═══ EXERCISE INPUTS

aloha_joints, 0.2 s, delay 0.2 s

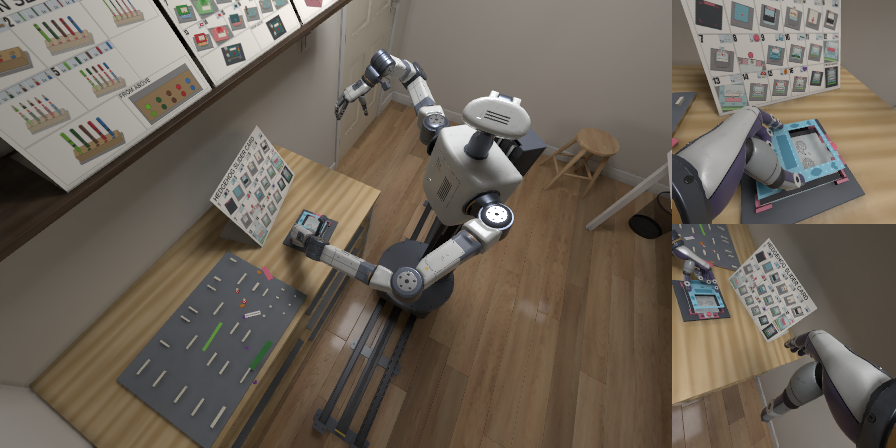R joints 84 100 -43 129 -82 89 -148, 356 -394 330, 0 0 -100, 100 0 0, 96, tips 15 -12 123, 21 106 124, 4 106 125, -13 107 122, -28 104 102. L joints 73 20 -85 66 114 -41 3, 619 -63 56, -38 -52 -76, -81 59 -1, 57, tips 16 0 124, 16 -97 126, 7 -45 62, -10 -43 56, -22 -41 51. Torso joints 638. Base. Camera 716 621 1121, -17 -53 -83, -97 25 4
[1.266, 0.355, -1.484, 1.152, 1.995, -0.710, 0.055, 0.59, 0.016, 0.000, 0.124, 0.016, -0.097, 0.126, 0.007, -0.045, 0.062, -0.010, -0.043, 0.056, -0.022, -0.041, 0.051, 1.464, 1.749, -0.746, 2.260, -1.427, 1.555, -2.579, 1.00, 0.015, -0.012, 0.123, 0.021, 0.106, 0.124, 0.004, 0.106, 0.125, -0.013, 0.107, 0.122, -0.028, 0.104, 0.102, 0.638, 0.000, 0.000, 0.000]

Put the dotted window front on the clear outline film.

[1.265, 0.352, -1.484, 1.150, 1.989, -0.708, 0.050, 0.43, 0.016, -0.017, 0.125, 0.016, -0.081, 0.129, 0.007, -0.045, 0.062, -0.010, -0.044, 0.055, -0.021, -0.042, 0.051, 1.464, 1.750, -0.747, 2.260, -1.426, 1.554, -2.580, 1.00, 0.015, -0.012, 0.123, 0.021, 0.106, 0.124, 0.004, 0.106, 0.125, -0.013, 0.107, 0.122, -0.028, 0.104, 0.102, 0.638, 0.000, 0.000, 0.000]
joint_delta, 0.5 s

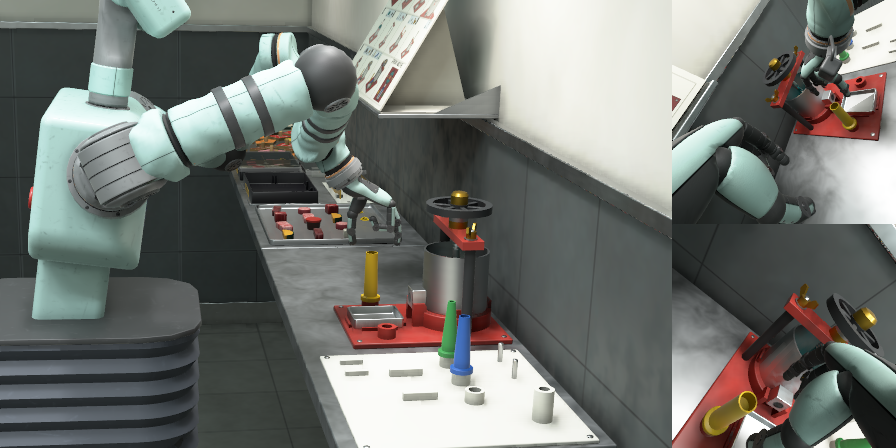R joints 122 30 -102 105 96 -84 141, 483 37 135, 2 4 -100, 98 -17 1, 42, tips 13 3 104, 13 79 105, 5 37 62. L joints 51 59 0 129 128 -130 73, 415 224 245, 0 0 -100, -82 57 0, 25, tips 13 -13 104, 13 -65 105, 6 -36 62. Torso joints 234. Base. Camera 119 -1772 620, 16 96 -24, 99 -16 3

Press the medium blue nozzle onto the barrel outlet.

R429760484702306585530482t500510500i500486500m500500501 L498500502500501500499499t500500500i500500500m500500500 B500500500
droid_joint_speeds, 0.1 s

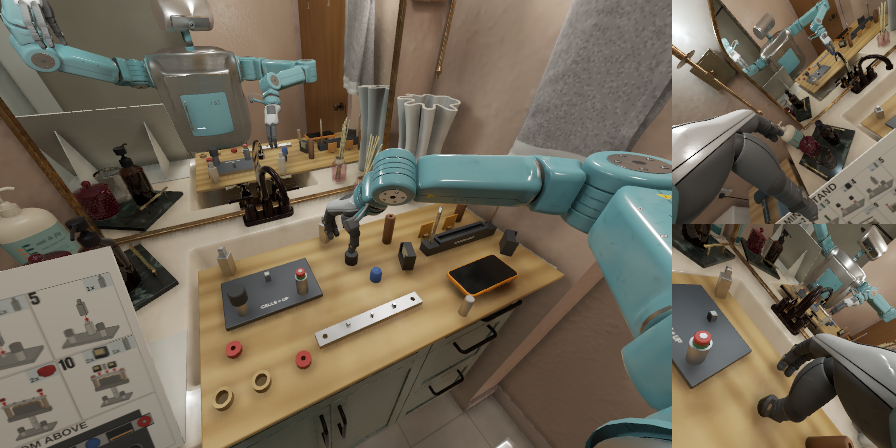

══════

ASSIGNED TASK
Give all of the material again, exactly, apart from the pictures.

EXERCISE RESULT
aloha_joints, 0.2 s, delay 0.2 s

R joints 84 100 -43 129 -82 89 -148, 356 -394 330, 0 0 -100, 100 0 0, 96, tips 15 -12 123, 21 106 124, 4 106 125, -13 107 122, -28 104 102. L joints 73 20 -85 66 114 -41 3, 619 -63 56, -38 -52 -76, -81 59 -1, 57, tips 16 0 124, 16 -97 126, 7 -45 62, -10 -43 56, -22 -41 51. Torso joints 638. Base. Camera 716 621 1121, -17 -53 -83, -97 25 4
[1.266, 0.355, -1.484, 1.152, 1.995, -0.710, 0.055, 0.59, 0.016, 0.000, 0.124, 0.016, -0.097, 0.126, 0.007, -0.045, 0.062, -0.010, -0.043, 0.056, -0.022, -0.041, 0.051, 1.464, 1.749, -0.746, 2.260, -1.427, 1.555, -2.579, 1.00, 0.015, -0.012, 0.123, 0.021, 0.106, 0.124, 0.004, 0.106, 0.125, -0.013, 0.107, 0.122, -0.028, 0.104, 0.102, 0.638, 0.000, 0.000, 0.000]

Put the dotted window front on the clear outline film.

[1.265, 0.352, -1.484, 1.150, 1.989, -0.708, 0.050, 0.43, 0.016, -0.017, 0.125, 0.016, -0.081, 0.129, 0.007, -0.045, 0.062, -0.010, -0.044, 0.055, -0.021, -0.042, 0.051, 1.464, 1.750, -0.747, 2.260, -1.426, 1.554, -2.580, 1.00, 0.015, -0.012, 0.123, 0.021, 0.106, 0.124, 0.004, 0.106, 0.125, -0.013, 0.107, 0.122, -0.028, 0.104, 0.102, 0.638, 0.000, 0.000, 0.000]
joint_delta, 0.5 s

R joints 122 30 -102 105 96 -84 141, 483 37 135, 2 4 -100, 98 -17 1, 42, tips 13 3 104, 13 79 105, 5 37 62. L joints 51 59 0 129 128 -130 73, 415 224 245, 0 0 -100, -82 57 0, 25, tips 13 -13 104, 13 -65 105, 6 -36 62. Torso joints 234. Base. Camera 119 -1772 620, 16 96 -24, 99 -16 3

Press the medium blue nozzle onto the barrel outlet.

R429760484702306585530482t500510500i500486500m500500501 L498500502500501500499499t500500500i500500500m500500500 B500500500
droid_joint_speeds, 0.1 s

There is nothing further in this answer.